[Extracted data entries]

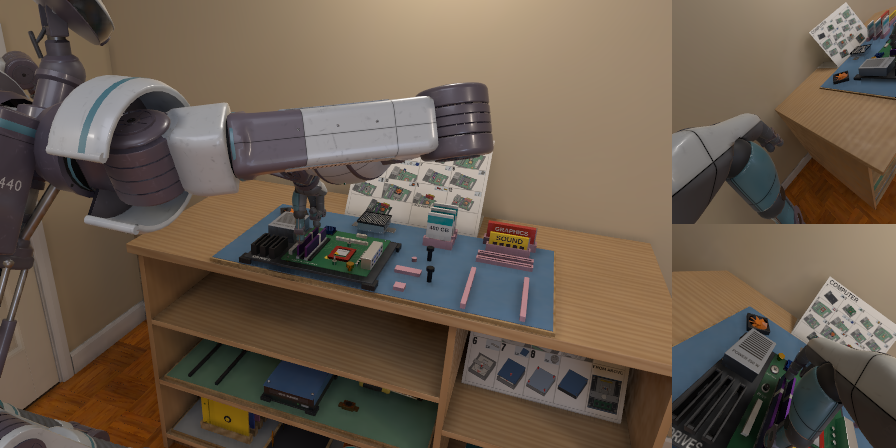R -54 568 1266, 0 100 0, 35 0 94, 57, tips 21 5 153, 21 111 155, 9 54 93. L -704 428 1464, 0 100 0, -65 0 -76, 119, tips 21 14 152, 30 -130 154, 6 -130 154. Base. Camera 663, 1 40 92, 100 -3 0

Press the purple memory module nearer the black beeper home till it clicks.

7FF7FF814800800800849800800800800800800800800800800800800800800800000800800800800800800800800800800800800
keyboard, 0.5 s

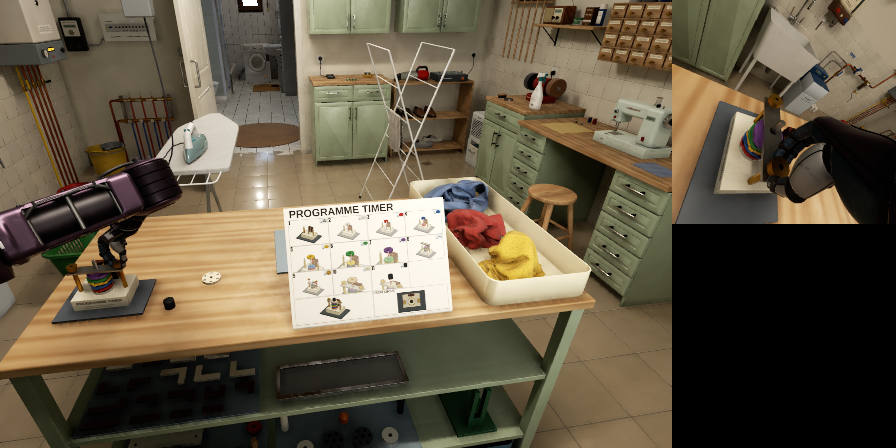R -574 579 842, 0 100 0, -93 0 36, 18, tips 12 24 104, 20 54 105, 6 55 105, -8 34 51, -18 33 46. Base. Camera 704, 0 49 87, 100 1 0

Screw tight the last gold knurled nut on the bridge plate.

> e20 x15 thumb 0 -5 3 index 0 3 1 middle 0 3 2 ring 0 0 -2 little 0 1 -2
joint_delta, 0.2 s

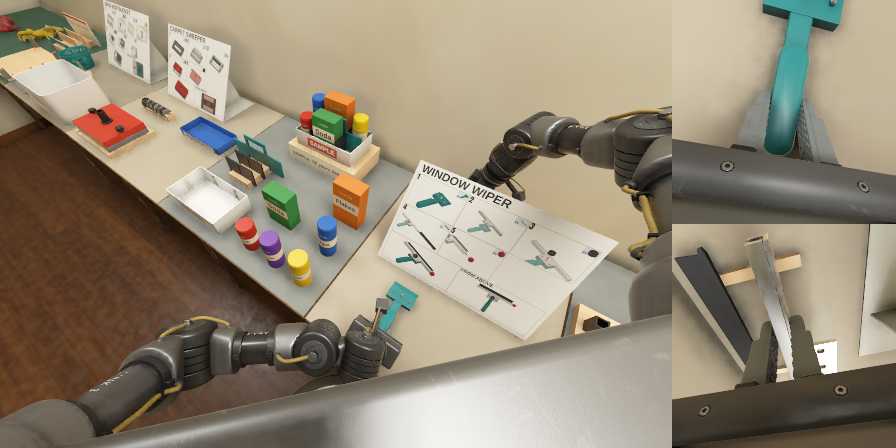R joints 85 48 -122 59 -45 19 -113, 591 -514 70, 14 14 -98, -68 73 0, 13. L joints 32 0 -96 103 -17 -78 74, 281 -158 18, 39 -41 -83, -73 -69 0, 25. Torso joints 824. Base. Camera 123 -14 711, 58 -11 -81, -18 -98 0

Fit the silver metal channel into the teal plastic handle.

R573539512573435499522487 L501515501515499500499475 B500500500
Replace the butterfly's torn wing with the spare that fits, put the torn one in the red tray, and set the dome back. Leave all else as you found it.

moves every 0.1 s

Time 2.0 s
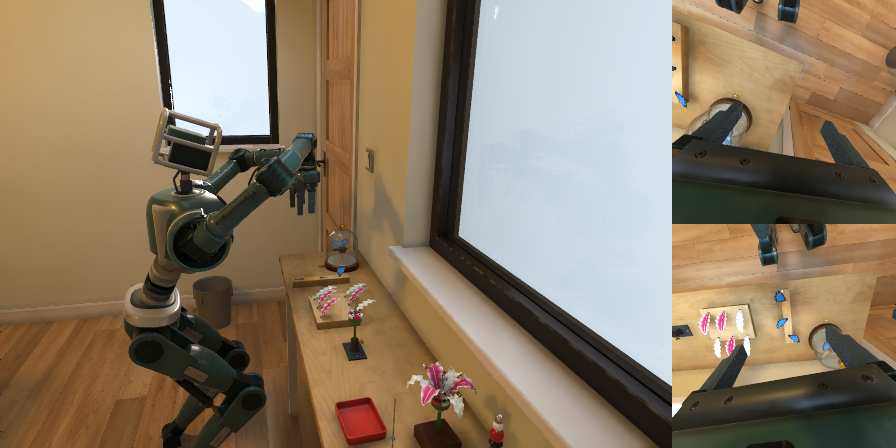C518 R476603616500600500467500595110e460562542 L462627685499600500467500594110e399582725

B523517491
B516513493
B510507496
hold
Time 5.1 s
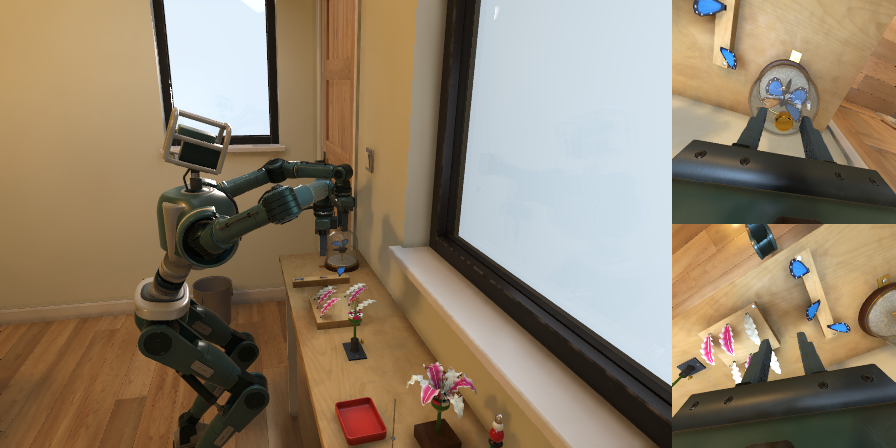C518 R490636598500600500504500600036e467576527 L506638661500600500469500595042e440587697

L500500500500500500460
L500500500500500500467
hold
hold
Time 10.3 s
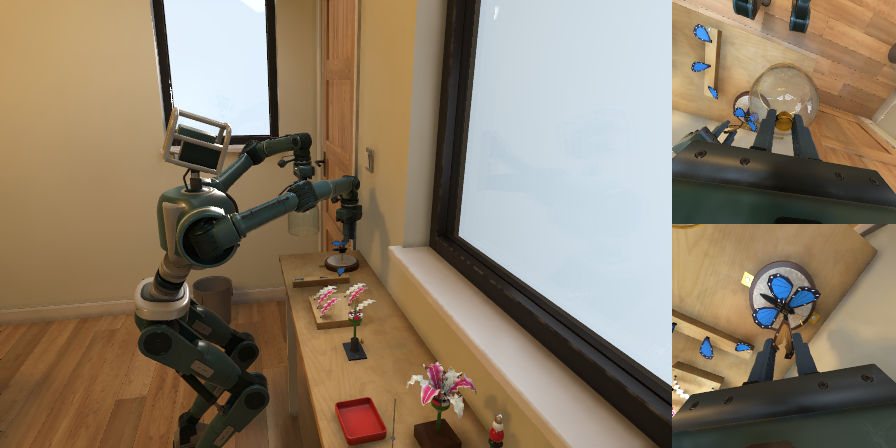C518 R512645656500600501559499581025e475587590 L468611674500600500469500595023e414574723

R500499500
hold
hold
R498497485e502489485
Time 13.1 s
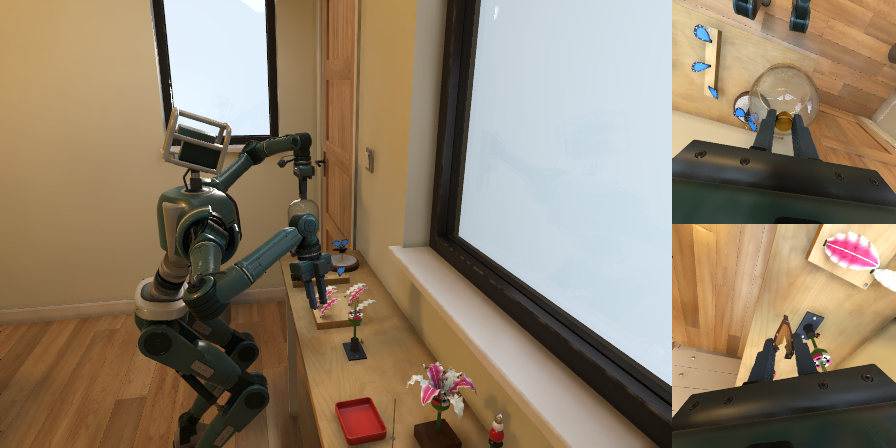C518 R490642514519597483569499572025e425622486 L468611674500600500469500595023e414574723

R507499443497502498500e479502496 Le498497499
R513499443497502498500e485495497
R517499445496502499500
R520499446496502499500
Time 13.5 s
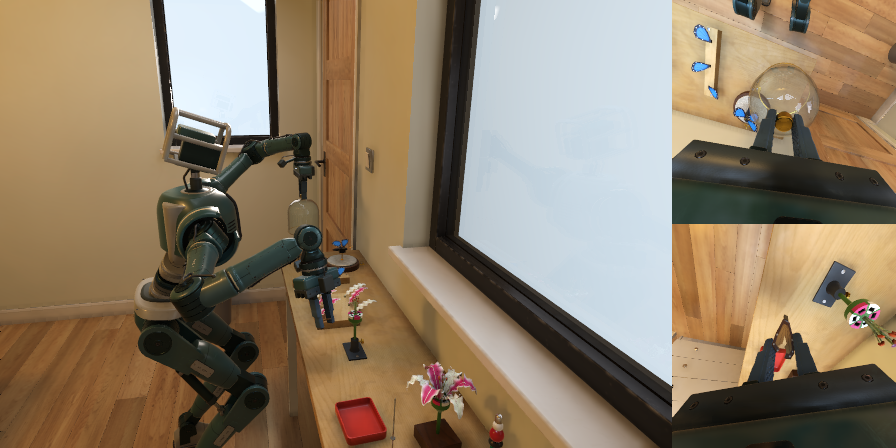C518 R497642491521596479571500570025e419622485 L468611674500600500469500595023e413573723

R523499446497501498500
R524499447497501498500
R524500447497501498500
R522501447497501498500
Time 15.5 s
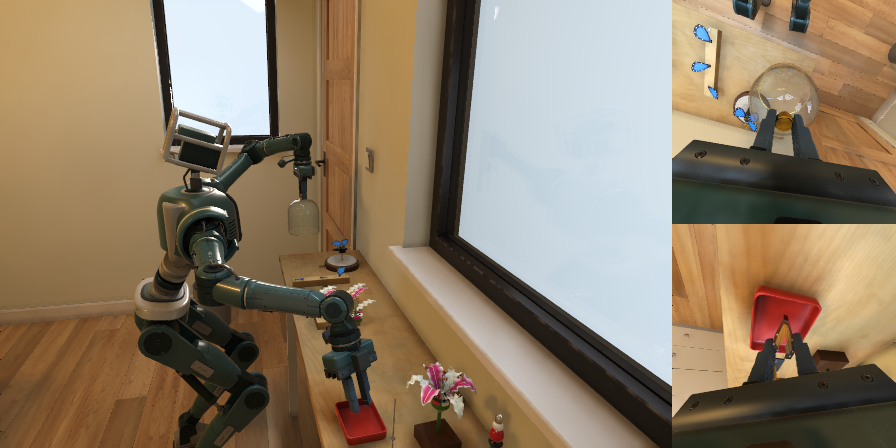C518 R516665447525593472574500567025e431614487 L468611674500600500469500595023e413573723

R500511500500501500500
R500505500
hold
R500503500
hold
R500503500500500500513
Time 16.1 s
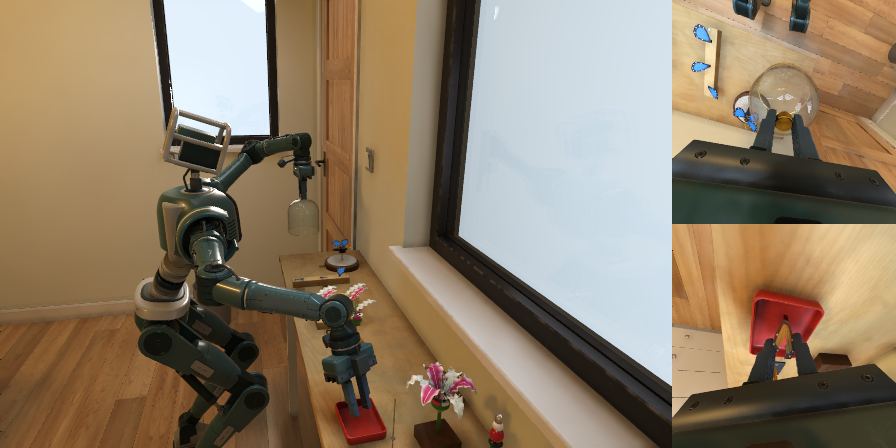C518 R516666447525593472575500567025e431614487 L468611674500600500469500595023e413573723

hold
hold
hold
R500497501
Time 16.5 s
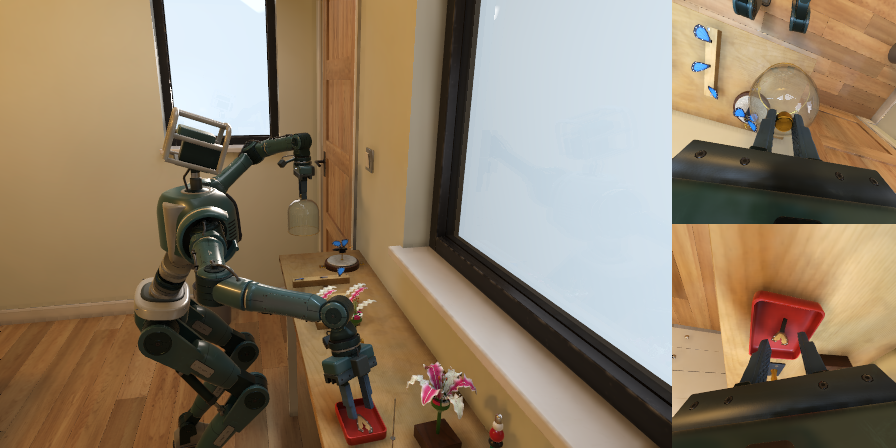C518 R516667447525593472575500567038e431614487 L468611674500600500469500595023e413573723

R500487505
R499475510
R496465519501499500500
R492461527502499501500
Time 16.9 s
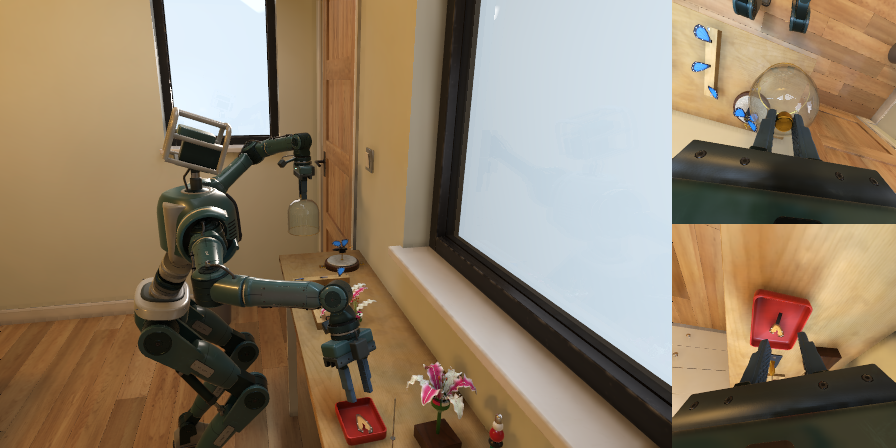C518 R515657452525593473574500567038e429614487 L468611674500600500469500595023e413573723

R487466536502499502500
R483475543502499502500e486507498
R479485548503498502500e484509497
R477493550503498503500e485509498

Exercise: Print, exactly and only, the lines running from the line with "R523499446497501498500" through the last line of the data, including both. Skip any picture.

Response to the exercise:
R523499446497501498500
R524499447497501498500
R524500447497501498500
R522501447497501498500
Time 15.5 s
C518 R516665447525593472574500567025e431614487 L468611674500600500469500595023e413573723

R500511500500501500500
R500505500
hold
R500503500
hold
R500503500500500500513
Time 16.1 s
C518 R516666447525593472575500567025e431614487 L468611674500600500469500595023e413573723

hold
hold
hold
R500497501
Time 16.5 s
C518 R516667447525593472575500567038e431614487 L468611674500600500469500595023e413573723

R500487505
R499475510
R496465519501499500500
R492461527502499501500
Time 16.9 s
C518 R515657452525593473574500567038e429614487 L468611674500600500469500595023e413573723

R487466536502499502500
R483475543502499502500e486507498
R479485548503498502500e484509497
R477493550503498503500e485509498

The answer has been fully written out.